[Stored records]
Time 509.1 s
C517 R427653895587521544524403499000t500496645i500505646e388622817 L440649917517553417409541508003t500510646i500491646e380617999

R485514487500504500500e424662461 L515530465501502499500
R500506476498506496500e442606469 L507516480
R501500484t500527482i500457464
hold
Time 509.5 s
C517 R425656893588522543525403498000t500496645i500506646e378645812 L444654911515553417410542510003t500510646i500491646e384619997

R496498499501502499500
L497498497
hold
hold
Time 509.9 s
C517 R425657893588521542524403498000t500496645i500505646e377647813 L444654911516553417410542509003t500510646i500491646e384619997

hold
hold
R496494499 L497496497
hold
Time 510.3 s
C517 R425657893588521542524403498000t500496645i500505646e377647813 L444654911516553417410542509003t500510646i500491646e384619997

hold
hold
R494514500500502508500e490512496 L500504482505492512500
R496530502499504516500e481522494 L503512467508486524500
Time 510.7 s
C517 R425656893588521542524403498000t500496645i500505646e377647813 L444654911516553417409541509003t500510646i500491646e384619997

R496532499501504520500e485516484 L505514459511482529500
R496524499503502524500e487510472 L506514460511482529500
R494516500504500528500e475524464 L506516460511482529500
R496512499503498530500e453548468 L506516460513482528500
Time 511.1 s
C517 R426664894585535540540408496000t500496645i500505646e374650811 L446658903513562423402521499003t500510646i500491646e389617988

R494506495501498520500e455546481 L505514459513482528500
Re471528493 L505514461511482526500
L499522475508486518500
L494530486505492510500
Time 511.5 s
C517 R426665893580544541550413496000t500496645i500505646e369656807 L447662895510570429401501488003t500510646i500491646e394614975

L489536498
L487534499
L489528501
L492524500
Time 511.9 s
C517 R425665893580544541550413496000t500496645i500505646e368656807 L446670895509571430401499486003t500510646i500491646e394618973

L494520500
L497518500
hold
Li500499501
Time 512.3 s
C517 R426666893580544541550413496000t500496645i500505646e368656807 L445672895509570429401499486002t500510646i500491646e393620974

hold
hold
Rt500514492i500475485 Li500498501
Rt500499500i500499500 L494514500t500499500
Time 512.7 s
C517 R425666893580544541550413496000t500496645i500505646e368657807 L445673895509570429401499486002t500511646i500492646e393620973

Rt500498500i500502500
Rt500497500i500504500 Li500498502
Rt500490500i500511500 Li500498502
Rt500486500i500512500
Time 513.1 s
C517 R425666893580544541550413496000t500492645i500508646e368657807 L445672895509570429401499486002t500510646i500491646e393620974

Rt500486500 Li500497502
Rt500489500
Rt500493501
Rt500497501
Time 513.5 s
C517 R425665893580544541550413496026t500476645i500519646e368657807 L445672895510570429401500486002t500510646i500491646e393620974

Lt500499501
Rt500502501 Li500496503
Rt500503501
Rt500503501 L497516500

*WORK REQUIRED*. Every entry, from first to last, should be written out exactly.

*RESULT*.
Time 509.1 s
C517 R427653895587521544524403499000t500496645i500505646e388622817 L440649917517553417409541508003t500510646i500491646e380617999

R485514487500504500500e424662461 L515530465501502499500
R500506476498506496500e442606469 L507516480
R501500484t500527482i500457464
hold
Time 509.5 s
C517 R425656893588522543525403498000t500496645i500506646e378645812 L444654911515553417410542510003t500510646i500491646e384619997

R496498499501502499500
L497498497
hold
hold
Time 509.9 s
C517 R425657893588521542524403498000t500496645i500505646e377647813 L444654911516553417410542509003t500510646i500491646e384619997

hold
hold
R496494499 L497496497
hold
Time 510.3 s
C517 R425657893588521542524403498000t500496645i500505646e377647813 L444654911516553417410542509003t500510646i500491646e384619997

hold
hold
R494514500500502508500e490512496 L500504482505492512500
R496530502499504516500e481522494 L503512467508486524500
Time 510.7 s
C517 R425656893588521542524403498000t500496645i500505646e377647813 L444654911516553417409541509003t500510646i500491646e384619997

R496532499501504520500e485516484 L505514459511482529500
R496524499503502524500e487510472 L506514460511482529500
R494516500504500528500e475524464 L506516460511482529500
R496512499503498530500e453548468 L506516460513482528500
Time 511.1 s
C517 R426664894585535540540408496000t500496645i500505646e374650811 L446658903513562423402521499003t500510646i500491646e389617988

R494506495501498520500e455546481 L505514459513482528500
Re471528493 L505514461511482526500
L499522475508486518500
L494530486505492510500
Time 511.5 s
C517 R426665893580544541550413496000t500496645i500505646e369656807 L447662895510570429401501488003t500510646i500491646e394614975

L489536498
L487534499
L489528501
L492524500
Time 511.9 s
C517 R425665893580544541550413496000t500496645i500505646e368656807 L446670895509571430401499486003t500510646i500491646e394618973

L494520500
L497518500
hold
Li500499501
Time 512.3 s
C517 R426666893580544541550413496000t500496645i500505646e368656807 L445672895509570429401499486002t500510646i500491646e393620974

hold
hold
Rt500514492i500475485 Li500498501
Rt500499500i500499500 L494514500t500499500
Time 512.7 s
C517 R425666893580544541550413496000t500496645i500505646e368657807 L445673895509570429401499486002t500511646i500492646e393620973

Rt500498500i500502500
Rt500497500i500504500 Li500498502
Rt500490500i500511500 Li500498502
Rt500486500i500512500
Time 513.1 s
C517 R425666893580544541550413496000t500492645i500508646e368657807 L445672895509570429401499486002t500510646i500491646e393620974

Rt500486500 Li500497502
Rt500489500
Rt500493501
Rt500497501
Time 513.5 s
C517 R425665893580544541550413496026t500476645i500519646e368657807 L445672895510570429401500486002t500510646i500491646e393620974

Lt500499501
Rt500502501 Li500496503
Rt500503501
Rt500503501 L497516500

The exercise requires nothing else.